Department of Medicine, Weill Cornell Medicine, New York, New York.
Texas Heart Institute, Houston, Texas.
Am J Cardiol. 2023 Apr 15;193:70-74. doi: 10.1016/j.amjcard.2023.01.050. Epub 2023 Mar 4.
β-blockers are commonly used in heart failure with preserved ejection fraction (HFpEF), even in the absence of a compelling indication and despite the potential to cause harm. Identifying reasons for β-blocker prescription in HFpEF could permit the development of strategies to reduce unnecessary use and potentially improve medication prescribing patterns in this vulnerable population. We administered an online survey regarding β-blocker prescribing behavior to physicians trained in internal medicine or geriatrics (noncardiology physicians) and to cardiologists at 2 large academic medical centers. The survey assessed the reasons for β-blocker initiation, agreement regarding initiation and/or continuation of β-blockers by another clinician, and deprescribing behavior. The response rate was 28.2% (n = 231). Among respondents, 68.2% reported initiating β-blockers in patients with HFpEF. The most common reason for initiating a β-blocker was for treatment of an atrial arrhythmia. Notably, 23.7% of physicians reported initiating a β-blocker without an evidence-based indication. When a β-blocker was considered not necessary, 40.1% of physicians reported they were rarely or never willing to deprescribe. The most common reason for not deprescribing a β-blocker when the physician felt that a β-blocker was unnecessary was the concern about interfering with another physicians' treatment plan (76.6%). In conclusion, a significant proportion of noncardiology physicians and cardiologists report prescribing β-blockers to patients with HFpEF, even when evidence-based indications are absent, and rarely deprescribe β-blockers in these scenarios.

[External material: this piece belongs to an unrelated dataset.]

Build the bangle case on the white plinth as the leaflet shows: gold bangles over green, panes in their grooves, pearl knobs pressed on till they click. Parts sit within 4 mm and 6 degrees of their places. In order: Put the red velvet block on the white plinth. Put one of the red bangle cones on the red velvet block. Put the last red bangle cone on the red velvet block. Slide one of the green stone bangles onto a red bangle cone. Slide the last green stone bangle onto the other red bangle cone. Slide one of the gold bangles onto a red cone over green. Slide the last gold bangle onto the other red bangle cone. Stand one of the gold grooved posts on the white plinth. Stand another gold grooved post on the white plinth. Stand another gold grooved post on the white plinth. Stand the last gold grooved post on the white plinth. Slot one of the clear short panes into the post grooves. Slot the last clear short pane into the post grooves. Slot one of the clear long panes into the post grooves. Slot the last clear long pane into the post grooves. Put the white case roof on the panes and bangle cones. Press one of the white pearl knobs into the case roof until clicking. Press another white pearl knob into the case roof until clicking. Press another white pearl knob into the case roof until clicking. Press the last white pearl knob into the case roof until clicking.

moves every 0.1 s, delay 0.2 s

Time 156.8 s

β受体阻滞剂常用于射血分数保留的心力衰竭(HFpEF)患者,即使没有明确的适应证,且可能存在潜在危害。明确 HFpEF 患者使用β受体阻滞剂的原因,有助于制定减少不必要使用的策略,并可能改善该脆弱人群的药物处方模式。我们向 2 家大型学术医疗中心接受过内科或老年病学(非心脏病学)培训的内科医生和心脏病专家进行了一项关于β受体阻滞剂处方行为的在线调查。该调查评估了β受体阻滞剂起始的原因、另一位临床医生对起始和/或继续使用β受体阻滞剂的意见,以及停药行为。应答率为 28.2%(n=231)。在应答者中,68.2%的人报告在 HFpEF 患者中起始了β受体阻滞剂。起始β受体阻滞剂最常见的原因是治疗房性心律失常。值得注意的是,23.7%的医生报告在没有基于证据的适应证的情况下起始了β受体阻滞剂。当认为β受体阻滞剂不必要时,40.1%的医生报告他们很少或从不愿意停药。当医生认为β受体阻滞剂不必要但仍未停药时,最常见的原因是担心干扰其他医生的治疗计划(76.6%)。总之,相当一部分非心脏病学医生和心脏病专家报告在 HFpEF 患者中使用β受体阻滞剂,即使缺乏基于证据的适应证,并且在这些情况下很少停药。